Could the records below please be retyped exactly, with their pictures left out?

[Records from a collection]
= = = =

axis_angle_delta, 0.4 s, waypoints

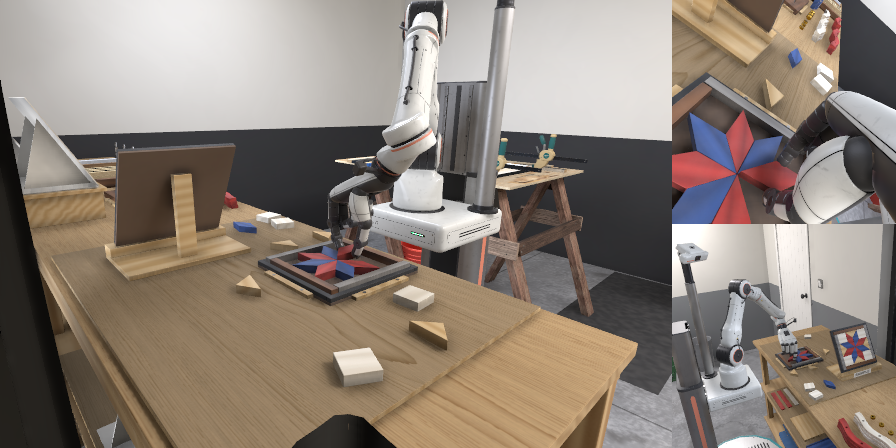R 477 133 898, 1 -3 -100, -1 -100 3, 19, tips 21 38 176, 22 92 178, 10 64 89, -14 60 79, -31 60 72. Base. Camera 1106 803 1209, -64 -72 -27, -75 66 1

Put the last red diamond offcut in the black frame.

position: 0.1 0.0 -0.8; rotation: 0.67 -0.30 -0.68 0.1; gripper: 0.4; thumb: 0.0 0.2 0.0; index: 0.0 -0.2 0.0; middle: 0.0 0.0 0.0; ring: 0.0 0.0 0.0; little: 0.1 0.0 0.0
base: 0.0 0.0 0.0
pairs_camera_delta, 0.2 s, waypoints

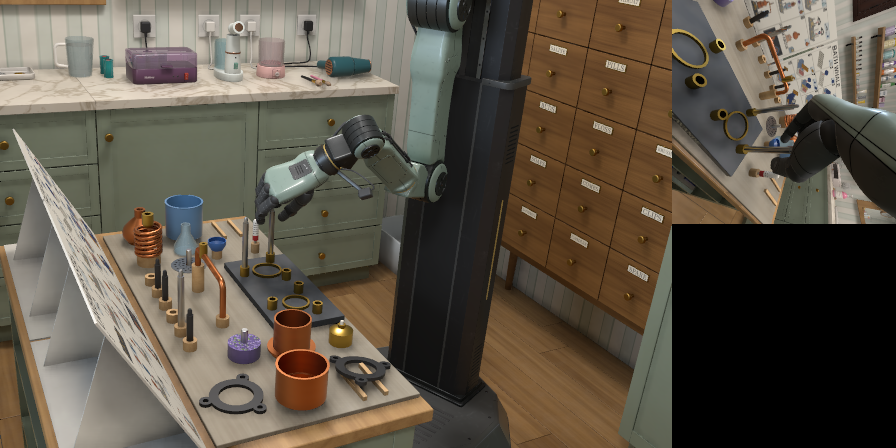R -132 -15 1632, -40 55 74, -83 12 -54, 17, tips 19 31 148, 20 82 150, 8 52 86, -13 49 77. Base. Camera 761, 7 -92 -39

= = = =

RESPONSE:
axis_angle_delta, 0.4 s, waypoints

R 477 133 898, 1 -3 -100, -1 -100 3, 19, tips 21 38 176, 22 92 178, 10 64 89, -14 60 79, -31 60 72. Base. Camera 1106 803 1209, -64 -72 -27, -75 66 1

Put the last red diamond offcut in the black frame.

position: 0.1 0.0 -0.8; rotation: 0.67 -0.30 -0.68 0.1; gripper: 0.4; thumb: 0.0 0.2 0.0; index: 0.0 -0.2 0.0; middle: 0.0 0.0 0.0; ring: 0.0 0.0 0.0; little: 0.1 0.0 0.0
base: 0.0 0.0 0.0
pairs_camera_delta, 0.2 s, waypoints

R -132 -15 1632, -40 55 74, -83 12 -54, 17, tips 19 31 148, 20 82 150, 8 52 86, -13 49 77. Base. Camera 761, 7 -92 -39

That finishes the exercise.